The Campaign Spot

America’s Richest 2 Percent: Union Presidents

Elsewhere on NRO, Kevin Williamson notes “the AFL-CIO maintains a website dedicated to executive compensation” and concludes, “The entire rhetoric of inequality is simply an excuse to rage about incomes at the top, a generation’s worth of progressive shenanigans having failed to do much about those at the bottom.”

There’s a reason union leaders stir fury about the richest 1 percent, and not, say, a bit lower. Almost all of the presidents of the country’s biggest unions earn salaries that put them in the richest 2 percent of Americans, and most of their executive staff is in the richest 3 percent or so.

According to public-disclosure forms collected and posted by the Center for Union Facts, the top salaries at the AFL-CIO in 2012 were president Richard Trumka’s $277,486, executive vice president Arlene Holt-Baker’s $243,571, and secretary-treasurer Elizabeth Shuler’s $243,571. (This is base salary; the top staff gets benefits and other compensations that amount to five-figure sums.)

This puts the top staff of that union in the richest 2 percent in terms of annual income, which is about $200,000.

This Wisconsin AFL-CIO photo shows AFL-CIO president Richard Trumka, left; a Green Bay Packers mascot; and, on the right, Wisconsin AFL-CIO president Phil Neuenfeldt, who made $108,526 in 2010, according to the union’s 990 form.

Still, the AFL-CIO leaders are underpaid compared to top staff at some other unions.

One union president can say — either with pride or with shame — that he is, indeed, one of America’s richest one-half of 1 percent. The American Federation of State, County and Municipal Employees’ international president, Gerald McEntee, had a gross salary of $1,020,751 in 2012.

American Federation of Teachers president Randi Weingarten is listed as having a base salary of $396,304 — with more than $160,000 in “benefits and other compensation.” This puts her in the richest 1 percent, as the threshold for that distinction is a salary of $394,000. Fifteen staffers at the organization collect more than $200,000, once you combine salary and other benefits.

James Callahan, president of the International Union of Operating Engineers, reported a gross salary of $352,101 in 2012.

Edwin Hill, international president of the International Brotherhood of Electrical Workers, made $326,253 in gross salary in 2012.

Over at the National Education Association, 32 staffers make more than $200,000 per year, topped by director Andrew Linebaugh’s $304,085.

Joseph Hansen, international president of the United Food and Commercial Workers, made $297,941 in gross salary in 2012.

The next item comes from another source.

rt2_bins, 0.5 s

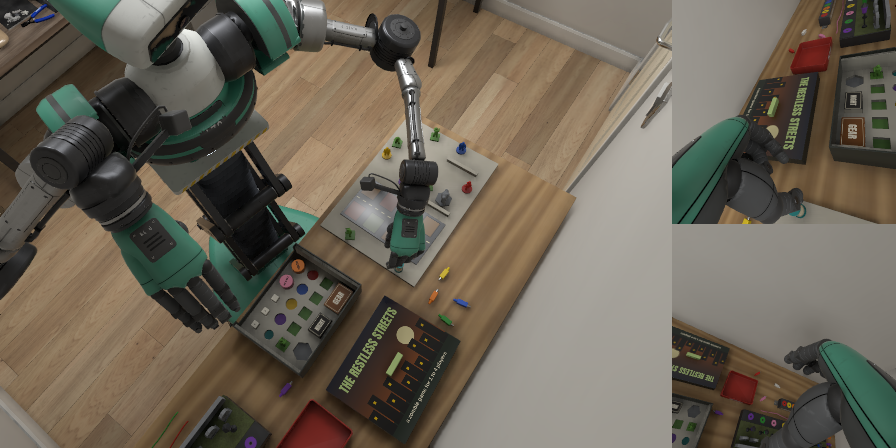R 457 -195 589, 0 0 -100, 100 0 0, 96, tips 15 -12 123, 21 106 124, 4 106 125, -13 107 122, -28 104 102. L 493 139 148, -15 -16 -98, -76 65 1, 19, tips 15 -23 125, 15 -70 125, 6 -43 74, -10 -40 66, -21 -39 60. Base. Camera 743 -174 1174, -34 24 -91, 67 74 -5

Robert Buffenbarger, international president of the Machinists, had a gross salary of $253,914 in 2012.

Lawrence Cohen, president of the Communications Workers of America, can lament that his 2012 gross salary of $193,793 leaves him in only the richest 3 percent of Americans.

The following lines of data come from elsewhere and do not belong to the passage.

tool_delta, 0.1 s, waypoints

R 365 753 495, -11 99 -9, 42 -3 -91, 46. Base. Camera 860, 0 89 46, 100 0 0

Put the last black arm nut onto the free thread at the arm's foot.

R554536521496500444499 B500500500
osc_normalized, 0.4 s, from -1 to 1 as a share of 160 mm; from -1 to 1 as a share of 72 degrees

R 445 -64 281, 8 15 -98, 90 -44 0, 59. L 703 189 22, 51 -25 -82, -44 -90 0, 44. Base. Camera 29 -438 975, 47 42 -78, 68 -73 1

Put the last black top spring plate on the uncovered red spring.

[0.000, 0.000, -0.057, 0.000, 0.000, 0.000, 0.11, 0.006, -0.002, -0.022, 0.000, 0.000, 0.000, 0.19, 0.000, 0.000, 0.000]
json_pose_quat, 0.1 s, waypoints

The average union member makes $950 per week, which comes out to $49,400, before taxes and before union dues are taken out — and there’s a big range in union dues per member per year.

This morning, the Los Cerritos News reports:

. . . a lawsuit filed in the California Central US District Court claiming that former US Labor Secretary Hilda Solis, a current candidate for the Los Angeles County Board of Supervisors, was provided thousands of dollars worth of free private jet travel without declaring the trips on the federal government required forms, paid for by the powerful International Union of Operating Engineers based in Pasadena during the same period she was undergoing confirmation hearings to become part of President Barack Obama’s Cabinet . . . 

[Long time IUOE leader William Waggoner] provided the XL jet to fly Solis between commuter airports in El Monte and Ontario on several occasions so “she could avoid freeway traffic.”

(Waggoner made $75,000 in gross salary in 2012.)

Shocking as the allegation about Solis is, more folks may be surprised that the International Union of Operating Engineers has a Cessna Citation XL Jet. That plane costs about $12 million new, about $4 million to $5 million used.